The voltage level of a solid-state transformer (SST) cannot be simply increased by stacking components; it is constrained by a series of fundamental technical challenges:
1.1 Voltage withstand limitation of power semiconductor devices
This is the core bottleneck. Currently, mainstream SSTs use silicon-based IGBTs or more advanced silicon carbide (SiC) MOSFETs.
The voltage rating of a single SiC device is typically around 10 kV to 15 kV. To handle higher system voltages (e.g., 35 kV), multiple devices must be connected in series. However, series connection introduces complex "voltage balancing issues," where even minor differences between devices can lead to voltage imbalance and result in module failure.

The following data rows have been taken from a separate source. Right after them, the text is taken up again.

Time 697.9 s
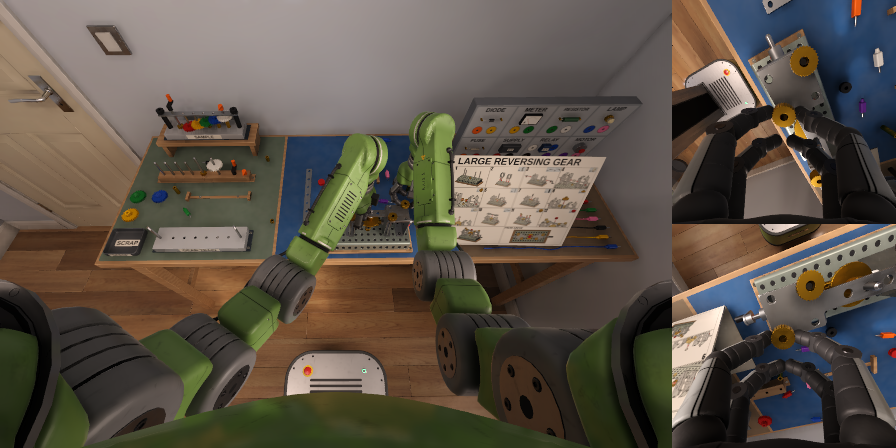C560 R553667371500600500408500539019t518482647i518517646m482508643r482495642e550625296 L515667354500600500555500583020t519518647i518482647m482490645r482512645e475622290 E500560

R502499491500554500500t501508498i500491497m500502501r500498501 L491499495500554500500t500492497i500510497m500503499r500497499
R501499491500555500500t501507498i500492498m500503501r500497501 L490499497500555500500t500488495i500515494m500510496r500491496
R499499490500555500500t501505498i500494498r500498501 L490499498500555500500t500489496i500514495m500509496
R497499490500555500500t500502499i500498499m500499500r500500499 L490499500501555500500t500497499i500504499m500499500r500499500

1.2 Challenges in high-frequency transformer insulation technology
The core advantage of SSTs lies in size reduction through high-frequency operation. However, under high frequencies, the performance of insulation materials and electric field distribution become extremely complex. The higher the voltage level, the more stringent the requirements for insulation design, manufacturing processes, and thermal management of the high-frequency transformer. Achieving tens of kV-level high-frequency insulation within a limited space represents a significant challenge in materials and design.
1.3 Complexity of system topology and control
To handle high voltages, SSTs typically adopt cascaded modular topologies (e.g., MMC—Modular Multilevel Converter). The higher the voltage level, the greater the number of sub-modules required, leading to an extremely complex system structure. Control difficulty increases exponentially, and both cost and failure rate rise accordingly.
2. Future Outlook
Despite the significant challenges, technological breakthroughs continue:
Device advancement: Higher-voltage-rated SiC and gallium nitride (GaN) devices are under development and represent the foundation for achieving higher-voltage SSTs.
Topology innovation: New circuit topologies, such as hybrid approaches (combining conventional transformers with power electronic converters), are considered a viable path for rapid breakthroughs in high-voltage applications.
Standardization: As organizations like IEEE begin to establish SST-related standards, this will promote standardized design and testing, accelerating technological maturity.
3. Conclusion
Currently, 10 kV SSTs have entered commercial application, and the 35 kV level represents the highest level achieved in demonstration projects, while voltage levels of 110 kV and above remain in the realm of forward-looking technical research. The advancement of solid-state transformer voltage levels is a gradual process that depends on coordinated progress in power semiconductors, materials science, control theory, and thermal management technologies.